The fourth element of a prima facieage discrimination case can include proof that the older employee was replaced by a substantially younger person in the employer's workplace. Does it make a difference if the younger employee is characterized as a "temporary employee only? "No" the Sixth Circuit again reiterated recently in Moffat v Walmart Stores:
In its brief, Walmart concedes that it replaced [the plaintiffs] with 19 and 21-year-olds, although it asserts the two new hires were temporary associates. That the new hires were temporary -- rather than permanent -- does not alter our analysis. See Tuttle v Metro Govt of Nashville, 474 F3d 307, 318 (6th Cir 2007)("In cases were the new hire takes on the plaintiff's former job responsibilities, merely designating the new hire 'temporary' will not defeat the fourth element.").

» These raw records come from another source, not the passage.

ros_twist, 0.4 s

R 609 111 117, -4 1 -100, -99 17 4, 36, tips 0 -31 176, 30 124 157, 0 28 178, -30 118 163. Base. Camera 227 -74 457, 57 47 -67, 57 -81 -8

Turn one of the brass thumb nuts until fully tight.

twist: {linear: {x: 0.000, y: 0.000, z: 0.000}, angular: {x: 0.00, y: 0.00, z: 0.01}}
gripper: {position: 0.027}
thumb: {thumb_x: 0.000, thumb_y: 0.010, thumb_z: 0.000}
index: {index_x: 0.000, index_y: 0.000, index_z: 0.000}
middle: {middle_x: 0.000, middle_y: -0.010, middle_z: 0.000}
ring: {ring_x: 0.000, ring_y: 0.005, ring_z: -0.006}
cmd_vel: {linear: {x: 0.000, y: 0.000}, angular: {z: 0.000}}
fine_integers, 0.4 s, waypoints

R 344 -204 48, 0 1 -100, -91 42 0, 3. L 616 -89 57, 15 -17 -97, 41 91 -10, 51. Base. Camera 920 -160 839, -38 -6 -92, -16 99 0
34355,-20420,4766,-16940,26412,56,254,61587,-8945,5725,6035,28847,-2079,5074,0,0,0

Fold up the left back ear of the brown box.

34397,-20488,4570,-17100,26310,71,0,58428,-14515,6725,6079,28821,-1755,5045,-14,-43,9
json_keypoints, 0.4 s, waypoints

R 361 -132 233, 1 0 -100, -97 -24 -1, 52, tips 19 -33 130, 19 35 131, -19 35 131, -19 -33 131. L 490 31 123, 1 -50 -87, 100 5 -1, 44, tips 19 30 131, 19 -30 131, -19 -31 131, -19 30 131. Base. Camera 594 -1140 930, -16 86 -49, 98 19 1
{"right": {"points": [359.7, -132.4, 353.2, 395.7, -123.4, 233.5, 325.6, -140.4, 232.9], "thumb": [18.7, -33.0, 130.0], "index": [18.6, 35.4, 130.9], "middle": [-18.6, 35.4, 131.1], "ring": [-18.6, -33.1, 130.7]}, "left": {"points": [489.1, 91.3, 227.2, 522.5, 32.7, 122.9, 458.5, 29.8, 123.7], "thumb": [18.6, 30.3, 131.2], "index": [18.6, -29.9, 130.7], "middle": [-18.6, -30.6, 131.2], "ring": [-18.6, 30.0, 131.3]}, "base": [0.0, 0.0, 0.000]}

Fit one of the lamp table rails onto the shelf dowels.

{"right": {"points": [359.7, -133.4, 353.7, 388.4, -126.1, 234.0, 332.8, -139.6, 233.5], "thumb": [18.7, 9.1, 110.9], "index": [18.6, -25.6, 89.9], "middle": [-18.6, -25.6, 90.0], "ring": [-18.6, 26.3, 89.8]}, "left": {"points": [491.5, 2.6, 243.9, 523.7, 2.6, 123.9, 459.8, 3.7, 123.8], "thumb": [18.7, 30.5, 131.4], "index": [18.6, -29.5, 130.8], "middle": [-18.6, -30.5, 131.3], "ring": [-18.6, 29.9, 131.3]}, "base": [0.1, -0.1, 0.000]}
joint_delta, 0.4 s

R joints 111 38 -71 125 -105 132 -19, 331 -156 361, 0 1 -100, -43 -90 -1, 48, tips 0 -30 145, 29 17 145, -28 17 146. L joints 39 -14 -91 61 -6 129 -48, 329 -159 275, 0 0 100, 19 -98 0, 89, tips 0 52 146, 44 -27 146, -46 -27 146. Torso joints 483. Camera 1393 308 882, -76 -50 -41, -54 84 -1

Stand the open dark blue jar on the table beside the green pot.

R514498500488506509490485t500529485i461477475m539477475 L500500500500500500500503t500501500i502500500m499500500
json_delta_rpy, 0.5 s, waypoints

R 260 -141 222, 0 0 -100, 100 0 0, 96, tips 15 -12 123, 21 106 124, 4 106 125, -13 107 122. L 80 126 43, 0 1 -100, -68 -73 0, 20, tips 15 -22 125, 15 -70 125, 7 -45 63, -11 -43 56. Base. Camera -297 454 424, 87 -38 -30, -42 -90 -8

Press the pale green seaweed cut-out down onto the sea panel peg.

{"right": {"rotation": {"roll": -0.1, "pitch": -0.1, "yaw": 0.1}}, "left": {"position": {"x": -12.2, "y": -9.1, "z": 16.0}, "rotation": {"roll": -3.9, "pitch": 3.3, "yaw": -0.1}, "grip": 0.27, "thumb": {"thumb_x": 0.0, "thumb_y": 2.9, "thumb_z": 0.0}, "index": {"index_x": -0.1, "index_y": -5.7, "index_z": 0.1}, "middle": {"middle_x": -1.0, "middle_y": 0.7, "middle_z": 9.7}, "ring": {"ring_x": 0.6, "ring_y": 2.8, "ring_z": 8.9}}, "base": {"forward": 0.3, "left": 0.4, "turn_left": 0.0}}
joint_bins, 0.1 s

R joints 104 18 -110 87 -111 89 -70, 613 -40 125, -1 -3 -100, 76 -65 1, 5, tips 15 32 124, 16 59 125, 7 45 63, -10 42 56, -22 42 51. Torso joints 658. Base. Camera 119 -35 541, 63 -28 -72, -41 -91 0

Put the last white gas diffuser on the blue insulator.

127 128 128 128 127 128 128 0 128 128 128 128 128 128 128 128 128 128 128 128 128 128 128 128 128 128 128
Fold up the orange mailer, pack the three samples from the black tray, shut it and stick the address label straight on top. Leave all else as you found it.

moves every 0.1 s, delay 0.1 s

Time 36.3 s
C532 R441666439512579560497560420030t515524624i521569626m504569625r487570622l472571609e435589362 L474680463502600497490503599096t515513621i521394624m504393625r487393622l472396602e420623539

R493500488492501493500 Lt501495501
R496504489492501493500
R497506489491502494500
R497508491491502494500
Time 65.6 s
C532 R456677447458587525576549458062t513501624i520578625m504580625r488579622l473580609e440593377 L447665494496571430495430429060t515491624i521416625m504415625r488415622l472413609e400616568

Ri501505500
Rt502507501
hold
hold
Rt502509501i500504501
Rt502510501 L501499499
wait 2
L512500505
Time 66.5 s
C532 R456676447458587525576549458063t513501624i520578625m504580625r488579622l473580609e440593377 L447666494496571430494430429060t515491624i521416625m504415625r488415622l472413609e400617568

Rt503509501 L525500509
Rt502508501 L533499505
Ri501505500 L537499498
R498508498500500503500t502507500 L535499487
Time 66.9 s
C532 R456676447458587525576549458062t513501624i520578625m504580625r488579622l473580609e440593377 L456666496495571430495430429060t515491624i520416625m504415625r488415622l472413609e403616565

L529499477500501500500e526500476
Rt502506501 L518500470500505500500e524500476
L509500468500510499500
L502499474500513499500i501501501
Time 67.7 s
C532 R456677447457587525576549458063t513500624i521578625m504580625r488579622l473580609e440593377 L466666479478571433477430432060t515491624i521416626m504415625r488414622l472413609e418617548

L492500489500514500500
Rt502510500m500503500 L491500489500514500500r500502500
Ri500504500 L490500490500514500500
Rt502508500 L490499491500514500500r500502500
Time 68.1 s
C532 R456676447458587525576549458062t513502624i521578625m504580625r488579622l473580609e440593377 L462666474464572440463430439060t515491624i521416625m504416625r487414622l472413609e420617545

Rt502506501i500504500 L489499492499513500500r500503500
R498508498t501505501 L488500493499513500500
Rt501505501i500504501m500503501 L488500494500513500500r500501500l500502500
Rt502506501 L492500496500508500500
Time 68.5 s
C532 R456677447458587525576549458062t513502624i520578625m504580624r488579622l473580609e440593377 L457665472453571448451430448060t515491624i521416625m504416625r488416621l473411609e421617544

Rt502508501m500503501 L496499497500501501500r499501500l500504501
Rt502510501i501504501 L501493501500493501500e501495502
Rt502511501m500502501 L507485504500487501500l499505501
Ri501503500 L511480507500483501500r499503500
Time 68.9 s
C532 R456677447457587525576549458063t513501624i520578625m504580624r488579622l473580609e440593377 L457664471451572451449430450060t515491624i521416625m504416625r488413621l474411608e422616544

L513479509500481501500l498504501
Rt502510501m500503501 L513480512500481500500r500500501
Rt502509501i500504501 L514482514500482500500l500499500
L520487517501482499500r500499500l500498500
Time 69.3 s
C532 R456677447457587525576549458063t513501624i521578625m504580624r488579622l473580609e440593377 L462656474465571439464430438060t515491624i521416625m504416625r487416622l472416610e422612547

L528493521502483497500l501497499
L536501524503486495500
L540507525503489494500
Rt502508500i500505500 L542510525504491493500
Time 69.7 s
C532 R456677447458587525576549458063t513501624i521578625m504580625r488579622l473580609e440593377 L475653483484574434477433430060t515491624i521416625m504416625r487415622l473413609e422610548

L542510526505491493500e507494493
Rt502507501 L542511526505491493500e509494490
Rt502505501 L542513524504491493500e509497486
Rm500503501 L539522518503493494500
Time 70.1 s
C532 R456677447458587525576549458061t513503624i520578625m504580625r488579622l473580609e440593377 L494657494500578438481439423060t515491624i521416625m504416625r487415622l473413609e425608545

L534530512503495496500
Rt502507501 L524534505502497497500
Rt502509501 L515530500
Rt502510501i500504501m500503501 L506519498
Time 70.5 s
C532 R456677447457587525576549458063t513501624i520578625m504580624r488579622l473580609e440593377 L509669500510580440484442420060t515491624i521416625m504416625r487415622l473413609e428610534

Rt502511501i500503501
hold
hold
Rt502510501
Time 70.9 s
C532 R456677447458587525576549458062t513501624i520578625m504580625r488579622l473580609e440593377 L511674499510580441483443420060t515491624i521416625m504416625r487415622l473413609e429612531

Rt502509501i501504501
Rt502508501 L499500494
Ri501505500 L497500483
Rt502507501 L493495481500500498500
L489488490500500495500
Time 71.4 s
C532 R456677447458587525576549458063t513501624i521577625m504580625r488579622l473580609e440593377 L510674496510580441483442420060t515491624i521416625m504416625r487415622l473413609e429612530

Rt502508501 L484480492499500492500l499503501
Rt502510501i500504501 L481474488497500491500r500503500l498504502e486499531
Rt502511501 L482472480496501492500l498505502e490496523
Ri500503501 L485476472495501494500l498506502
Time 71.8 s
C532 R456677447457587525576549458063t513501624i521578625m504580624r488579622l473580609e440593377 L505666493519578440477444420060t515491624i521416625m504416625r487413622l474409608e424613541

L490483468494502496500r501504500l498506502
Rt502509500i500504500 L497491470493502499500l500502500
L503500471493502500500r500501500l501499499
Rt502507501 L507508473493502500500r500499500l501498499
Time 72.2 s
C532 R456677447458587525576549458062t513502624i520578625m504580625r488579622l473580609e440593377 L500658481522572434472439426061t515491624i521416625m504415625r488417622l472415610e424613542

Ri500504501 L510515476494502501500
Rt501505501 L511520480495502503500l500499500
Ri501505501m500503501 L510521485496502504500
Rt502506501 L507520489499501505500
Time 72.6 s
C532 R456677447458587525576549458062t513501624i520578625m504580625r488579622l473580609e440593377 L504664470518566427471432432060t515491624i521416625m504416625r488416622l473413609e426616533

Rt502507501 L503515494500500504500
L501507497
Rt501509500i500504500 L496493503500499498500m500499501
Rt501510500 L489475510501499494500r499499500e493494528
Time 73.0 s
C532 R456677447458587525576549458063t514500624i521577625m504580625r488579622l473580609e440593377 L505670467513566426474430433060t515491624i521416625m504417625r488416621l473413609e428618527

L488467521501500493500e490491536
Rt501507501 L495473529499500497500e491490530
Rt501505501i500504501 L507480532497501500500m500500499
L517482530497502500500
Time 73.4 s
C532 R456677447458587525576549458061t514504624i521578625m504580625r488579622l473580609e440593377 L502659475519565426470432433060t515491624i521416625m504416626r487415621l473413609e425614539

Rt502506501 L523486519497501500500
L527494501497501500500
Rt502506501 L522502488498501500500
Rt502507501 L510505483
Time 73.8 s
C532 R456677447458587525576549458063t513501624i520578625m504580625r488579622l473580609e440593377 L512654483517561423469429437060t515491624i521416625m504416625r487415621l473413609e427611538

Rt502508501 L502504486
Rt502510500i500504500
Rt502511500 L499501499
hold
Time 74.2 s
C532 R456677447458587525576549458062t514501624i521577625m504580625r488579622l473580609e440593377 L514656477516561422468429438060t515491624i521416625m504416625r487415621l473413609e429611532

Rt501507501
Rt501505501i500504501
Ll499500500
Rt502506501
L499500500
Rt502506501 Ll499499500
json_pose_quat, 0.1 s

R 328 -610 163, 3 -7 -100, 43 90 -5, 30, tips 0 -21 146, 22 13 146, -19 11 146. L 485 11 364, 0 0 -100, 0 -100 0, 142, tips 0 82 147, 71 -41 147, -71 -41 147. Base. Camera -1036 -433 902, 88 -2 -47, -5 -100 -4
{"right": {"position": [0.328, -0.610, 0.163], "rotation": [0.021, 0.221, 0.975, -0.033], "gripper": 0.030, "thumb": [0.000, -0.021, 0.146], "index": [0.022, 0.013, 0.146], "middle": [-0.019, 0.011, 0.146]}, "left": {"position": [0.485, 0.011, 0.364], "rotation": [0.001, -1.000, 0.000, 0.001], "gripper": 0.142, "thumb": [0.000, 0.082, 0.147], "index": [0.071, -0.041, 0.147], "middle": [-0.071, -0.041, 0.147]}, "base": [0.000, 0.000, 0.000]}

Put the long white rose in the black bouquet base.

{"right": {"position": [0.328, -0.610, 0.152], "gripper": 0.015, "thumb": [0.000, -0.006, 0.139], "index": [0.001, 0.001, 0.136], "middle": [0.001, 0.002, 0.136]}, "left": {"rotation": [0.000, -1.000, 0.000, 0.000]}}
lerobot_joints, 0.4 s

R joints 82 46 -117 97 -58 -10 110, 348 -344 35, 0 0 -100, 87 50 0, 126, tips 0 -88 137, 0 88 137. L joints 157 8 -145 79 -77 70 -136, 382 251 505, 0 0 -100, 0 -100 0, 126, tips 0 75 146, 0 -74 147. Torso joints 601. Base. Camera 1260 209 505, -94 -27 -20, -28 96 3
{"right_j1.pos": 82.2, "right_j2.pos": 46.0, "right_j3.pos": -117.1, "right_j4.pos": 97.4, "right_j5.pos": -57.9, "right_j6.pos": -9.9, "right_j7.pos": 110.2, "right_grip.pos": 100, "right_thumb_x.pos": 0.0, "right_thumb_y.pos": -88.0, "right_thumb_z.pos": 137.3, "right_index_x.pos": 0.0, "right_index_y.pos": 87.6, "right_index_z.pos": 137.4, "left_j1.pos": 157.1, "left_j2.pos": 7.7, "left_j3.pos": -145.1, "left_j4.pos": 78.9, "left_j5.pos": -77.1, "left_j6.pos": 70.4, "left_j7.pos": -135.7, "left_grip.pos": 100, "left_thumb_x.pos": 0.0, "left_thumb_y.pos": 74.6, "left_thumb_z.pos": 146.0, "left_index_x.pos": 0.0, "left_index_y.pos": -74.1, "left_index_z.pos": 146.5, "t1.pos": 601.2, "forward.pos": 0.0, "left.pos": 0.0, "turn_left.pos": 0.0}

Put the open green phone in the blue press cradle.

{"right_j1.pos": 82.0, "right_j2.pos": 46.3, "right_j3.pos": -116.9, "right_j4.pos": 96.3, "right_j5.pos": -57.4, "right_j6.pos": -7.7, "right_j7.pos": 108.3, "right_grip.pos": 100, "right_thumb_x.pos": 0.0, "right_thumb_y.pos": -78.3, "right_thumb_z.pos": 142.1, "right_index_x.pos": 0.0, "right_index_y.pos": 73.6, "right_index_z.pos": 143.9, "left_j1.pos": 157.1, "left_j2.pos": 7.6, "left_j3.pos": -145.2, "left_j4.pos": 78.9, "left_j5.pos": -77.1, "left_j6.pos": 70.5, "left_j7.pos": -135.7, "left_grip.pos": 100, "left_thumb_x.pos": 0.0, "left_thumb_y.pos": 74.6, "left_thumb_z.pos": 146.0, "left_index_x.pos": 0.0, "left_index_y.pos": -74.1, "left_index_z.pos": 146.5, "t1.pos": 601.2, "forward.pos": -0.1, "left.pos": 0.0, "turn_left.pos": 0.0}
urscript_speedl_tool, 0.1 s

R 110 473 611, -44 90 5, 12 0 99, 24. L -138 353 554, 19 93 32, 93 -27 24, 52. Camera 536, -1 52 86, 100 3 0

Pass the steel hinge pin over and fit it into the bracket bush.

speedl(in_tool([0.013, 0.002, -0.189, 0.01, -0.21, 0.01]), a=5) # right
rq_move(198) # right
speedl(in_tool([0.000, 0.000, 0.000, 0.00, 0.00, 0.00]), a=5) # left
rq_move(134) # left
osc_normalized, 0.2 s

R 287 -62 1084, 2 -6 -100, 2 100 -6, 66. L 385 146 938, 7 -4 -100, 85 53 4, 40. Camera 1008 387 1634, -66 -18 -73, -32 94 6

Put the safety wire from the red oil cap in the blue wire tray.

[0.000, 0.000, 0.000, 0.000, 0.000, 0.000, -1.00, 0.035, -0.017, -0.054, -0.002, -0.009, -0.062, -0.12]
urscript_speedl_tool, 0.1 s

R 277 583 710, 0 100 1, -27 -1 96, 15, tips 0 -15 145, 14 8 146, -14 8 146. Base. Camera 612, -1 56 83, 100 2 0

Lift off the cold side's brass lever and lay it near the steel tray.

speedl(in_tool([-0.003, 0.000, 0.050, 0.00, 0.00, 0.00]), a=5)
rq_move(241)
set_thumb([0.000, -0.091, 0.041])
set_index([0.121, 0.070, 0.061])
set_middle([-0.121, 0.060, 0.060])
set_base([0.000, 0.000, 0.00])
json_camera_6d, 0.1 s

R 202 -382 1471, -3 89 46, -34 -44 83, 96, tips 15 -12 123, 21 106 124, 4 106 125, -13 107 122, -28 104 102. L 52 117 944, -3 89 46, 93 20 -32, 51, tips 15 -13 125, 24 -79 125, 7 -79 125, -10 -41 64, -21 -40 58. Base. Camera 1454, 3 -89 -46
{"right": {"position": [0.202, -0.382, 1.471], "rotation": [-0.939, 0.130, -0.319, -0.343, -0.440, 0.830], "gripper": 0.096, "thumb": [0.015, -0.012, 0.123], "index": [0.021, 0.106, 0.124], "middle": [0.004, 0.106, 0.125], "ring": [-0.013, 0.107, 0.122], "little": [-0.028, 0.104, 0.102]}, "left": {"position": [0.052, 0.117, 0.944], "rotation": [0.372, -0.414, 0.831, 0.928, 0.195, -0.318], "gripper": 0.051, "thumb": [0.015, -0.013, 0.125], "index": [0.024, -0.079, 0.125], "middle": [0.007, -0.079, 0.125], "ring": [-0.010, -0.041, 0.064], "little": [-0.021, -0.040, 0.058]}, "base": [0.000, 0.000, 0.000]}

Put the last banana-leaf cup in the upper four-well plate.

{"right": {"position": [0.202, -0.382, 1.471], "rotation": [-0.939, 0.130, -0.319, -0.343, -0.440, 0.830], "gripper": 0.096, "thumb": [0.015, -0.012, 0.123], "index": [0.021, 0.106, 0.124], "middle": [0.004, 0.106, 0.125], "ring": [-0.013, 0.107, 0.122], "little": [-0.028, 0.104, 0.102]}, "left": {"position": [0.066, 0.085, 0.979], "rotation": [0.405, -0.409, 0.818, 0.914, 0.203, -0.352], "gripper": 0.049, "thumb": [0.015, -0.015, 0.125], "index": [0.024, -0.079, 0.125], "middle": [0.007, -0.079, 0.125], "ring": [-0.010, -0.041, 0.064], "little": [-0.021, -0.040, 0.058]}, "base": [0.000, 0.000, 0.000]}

"No" as the Sixth Circuit recently explained again while reversing a district court's summary judgment in Moffat v Walmart:
An ADEA plaintiff need not show that she was treated less favorably than someone outside the protected class. See O'Connor v Consolidated Coin Caterers Corp, 517 US 308, 312-13 (1996)("The fact that one person in the protected class has lost out to another person in the protected class is ... irrelevant, so long as he has lost out because of his age ... [T]he fact that a replacement is substantially younger than the plaintiff is a far more reliable indicator of age discrimination than is the fact that the plaintiff was replaced by someone outside the protected class."). Rather, she must show circumstances that support an inference of unlawful age discrimination. Blizzard v Marion Tech College, 698 F3d 275, 283 (6th Cir 2012); Clay v UPS, 501 F3d 695, 703 (6th Cir 2007); see also Macy v Hopkins Co Bd of Educ, 484 F3d 357, 365 (6th Cir 2007)(stating that the fourth element requires a showing that a plaintiff "suffered [the adverse employment action] under circumstances which give rise to an inference of unlawful discrimination"), abrogated on other grounds by Lewis v Humboldt Acquisition Corp, 681 F3d 312 (6th Cir 2012). Such circumstances may, but need not, include an allegation that plaintiff was treated less favorably than an employee who is at least six years younger. Id. at 283-84; Grosjean v First Energy Corp, 349 F3d 332, 340 (6th Cir 2003)(establishing bright-line rule that "an age difference of six years or less between an employee and a replacement is not significant").
It appears that the district judge, among other mistakes, got all caught up in the specifics of what were considered erroneously to be a prima facie age discrimination case, not an uncommon error.